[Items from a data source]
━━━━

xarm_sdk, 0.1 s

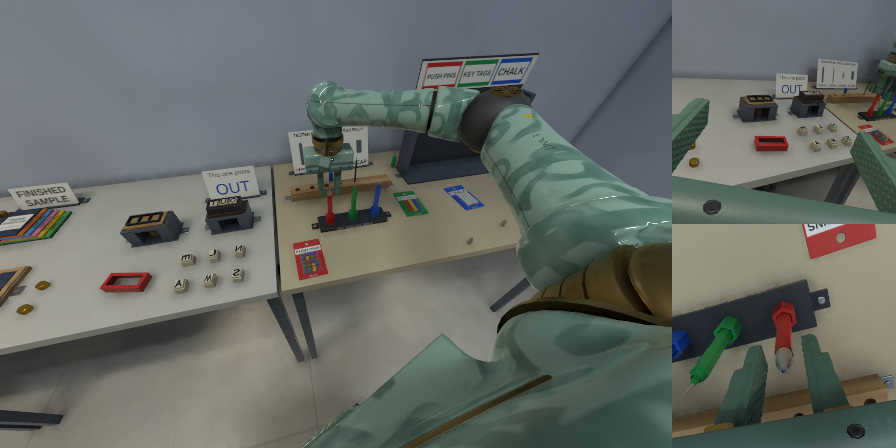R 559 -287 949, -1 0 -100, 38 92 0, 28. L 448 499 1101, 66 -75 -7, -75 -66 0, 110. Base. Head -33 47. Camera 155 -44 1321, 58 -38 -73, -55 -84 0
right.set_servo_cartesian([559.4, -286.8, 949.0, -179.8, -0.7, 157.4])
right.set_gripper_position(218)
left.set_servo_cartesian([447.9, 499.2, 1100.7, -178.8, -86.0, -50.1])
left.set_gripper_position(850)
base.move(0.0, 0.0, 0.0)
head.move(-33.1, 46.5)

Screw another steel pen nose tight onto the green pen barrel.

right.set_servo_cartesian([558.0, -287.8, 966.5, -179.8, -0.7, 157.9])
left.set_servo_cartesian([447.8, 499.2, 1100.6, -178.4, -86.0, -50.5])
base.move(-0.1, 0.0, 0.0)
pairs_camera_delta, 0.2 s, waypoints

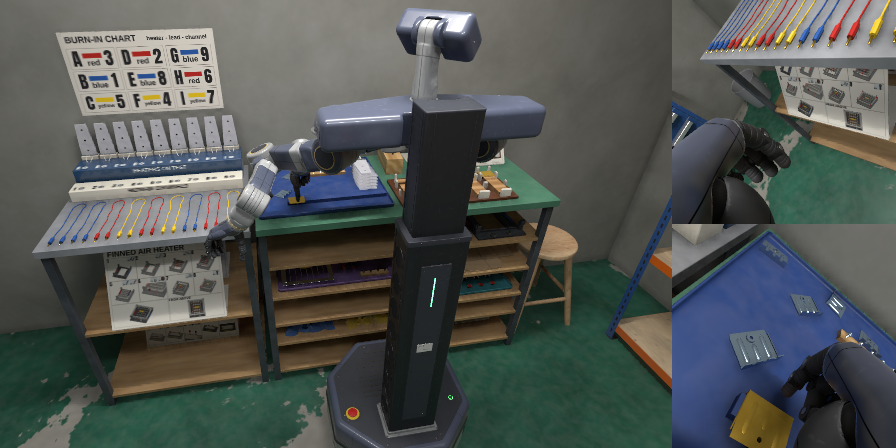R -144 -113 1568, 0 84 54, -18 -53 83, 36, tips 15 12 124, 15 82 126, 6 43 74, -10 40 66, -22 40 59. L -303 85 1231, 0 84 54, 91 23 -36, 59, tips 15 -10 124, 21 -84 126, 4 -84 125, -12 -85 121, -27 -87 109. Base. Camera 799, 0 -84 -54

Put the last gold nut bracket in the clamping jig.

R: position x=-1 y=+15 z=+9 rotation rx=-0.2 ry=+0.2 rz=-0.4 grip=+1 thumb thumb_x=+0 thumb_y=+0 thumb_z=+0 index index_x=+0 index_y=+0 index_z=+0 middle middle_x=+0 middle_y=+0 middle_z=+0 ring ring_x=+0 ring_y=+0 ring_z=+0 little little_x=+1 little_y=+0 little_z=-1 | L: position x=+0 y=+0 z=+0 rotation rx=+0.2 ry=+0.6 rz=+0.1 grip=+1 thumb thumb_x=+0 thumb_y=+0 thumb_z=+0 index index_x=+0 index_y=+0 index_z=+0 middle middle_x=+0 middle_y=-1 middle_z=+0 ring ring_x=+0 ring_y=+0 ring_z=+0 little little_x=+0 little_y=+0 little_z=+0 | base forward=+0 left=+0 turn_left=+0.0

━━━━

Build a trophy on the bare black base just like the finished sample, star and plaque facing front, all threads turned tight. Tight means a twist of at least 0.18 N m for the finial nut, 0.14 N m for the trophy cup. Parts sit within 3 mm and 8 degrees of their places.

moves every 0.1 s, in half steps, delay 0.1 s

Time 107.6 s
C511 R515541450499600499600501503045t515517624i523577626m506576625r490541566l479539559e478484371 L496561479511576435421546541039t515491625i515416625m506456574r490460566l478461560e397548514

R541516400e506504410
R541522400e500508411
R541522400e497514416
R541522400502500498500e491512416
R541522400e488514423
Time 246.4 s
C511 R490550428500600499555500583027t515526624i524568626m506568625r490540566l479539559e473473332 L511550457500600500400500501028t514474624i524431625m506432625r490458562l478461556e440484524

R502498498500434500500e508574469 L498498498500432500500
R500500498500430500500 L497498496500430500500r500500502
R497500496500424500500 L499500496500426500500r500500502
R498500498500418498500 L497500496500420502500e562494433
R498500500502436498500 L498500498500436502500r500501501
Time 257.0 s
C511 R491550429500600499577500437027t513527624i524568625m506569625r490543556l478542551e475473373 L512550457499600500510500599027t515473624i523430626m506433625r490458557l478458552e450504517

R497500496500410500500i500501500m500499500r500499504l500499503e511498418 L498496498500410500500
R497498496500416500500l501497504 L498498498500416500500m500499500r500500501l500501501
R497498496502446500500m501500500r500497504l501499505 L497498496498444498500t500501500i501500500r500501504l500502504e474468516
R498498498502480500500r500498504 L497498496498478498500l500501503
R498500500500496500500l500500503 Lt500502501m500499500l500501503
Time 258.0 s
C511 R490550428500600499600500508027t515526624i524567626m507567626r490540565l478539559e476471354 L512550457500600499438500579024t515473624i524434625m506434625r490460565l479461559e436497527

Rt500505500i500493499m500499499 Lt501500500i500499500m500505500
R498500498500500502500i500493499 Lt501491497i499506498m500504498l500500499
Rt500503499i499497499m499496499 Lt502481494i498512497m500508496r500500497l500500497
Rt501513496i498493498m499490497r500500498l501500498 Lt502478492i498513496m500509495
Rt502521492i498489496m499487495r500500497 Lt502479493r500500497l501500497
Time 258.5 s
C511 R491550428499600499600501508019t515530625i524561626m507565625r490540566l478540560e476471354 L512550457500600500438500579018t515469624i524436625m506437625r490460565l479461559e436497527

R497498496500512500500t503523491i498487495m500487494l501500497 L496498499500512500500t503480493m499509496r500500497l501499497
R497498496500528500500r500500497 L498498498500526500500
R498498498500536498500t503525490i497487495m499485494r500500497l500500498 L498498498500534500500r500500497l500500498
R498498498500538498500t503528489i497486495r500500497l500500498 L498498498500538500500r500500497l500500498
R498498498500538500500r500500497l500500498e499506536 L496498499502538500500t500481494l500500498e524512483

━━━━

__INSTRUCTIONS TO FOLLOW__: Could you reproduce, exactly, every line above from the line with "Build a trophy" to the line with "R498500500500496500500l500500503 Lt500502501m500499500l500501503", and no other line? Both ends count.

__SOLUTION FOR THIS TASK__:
Build a trophy on the bare black base just like the finished sample, star and plaque facing front, all threads turned tight. Tight means a twist of at least 0.18 N m for the finial nut, 0.14 N m for the trophy cup. Parts sit within 3 mm and 8 degrees of their places.

moves every 0.1 s, in half steps, delay 0.1 s

Time 107.6 s
C511 R515541450499600499600501503045t515517624i523577626m506576625r490541566l479539559e478484371 L496561479511576435421546541039t515491625i515416625m506456574r490460566l478461560e397548514

R541516400e506504410
R541522400e500508411
R541522400e497514416
R541522400502500498500e491512416
R541522400e488514423
Time 246.4 s
C511 R490550428500600499555500583027t515526624i524568626m506568625r490540566l479539559e473473332 L511550457500600500400500501028t514474624i524431625m506432625r490458562l478461556e440484524

R502498498500434500500e508574469 L498498498500432500500
R500500498500430500500 L497498496500430500500r500500502
R497500496500424500500 L499500496500426500500r500500502
R498500498500418498500 L497500496500420502500e562494433
R498500500502436498500 L498500498500436502500r500501501
Time 257.0 s
C511 R491550429500600499577500437027t513527624i524568625m506569625r490543556l478542551e475473373 L512550457499600500510500599027t515473624i523430626m506433625r490458557l478458552e450504517

R497500496500410500500i500501500m500499500r500499504l500499503e511498418 L498496498500410500500
R497498496500416500500l501497504 L498498498500416500500m500499500r500500501l500501501
R497498496502446500500m501500500r500497504l501499505 L497498496498444498500t500501500i501500500r500501504l500502504e474468516
R498498498502480500500r500498504 L497498496498478498500l500501503
R498500500500496500500l500500503 Lt500502501m500499500l500501503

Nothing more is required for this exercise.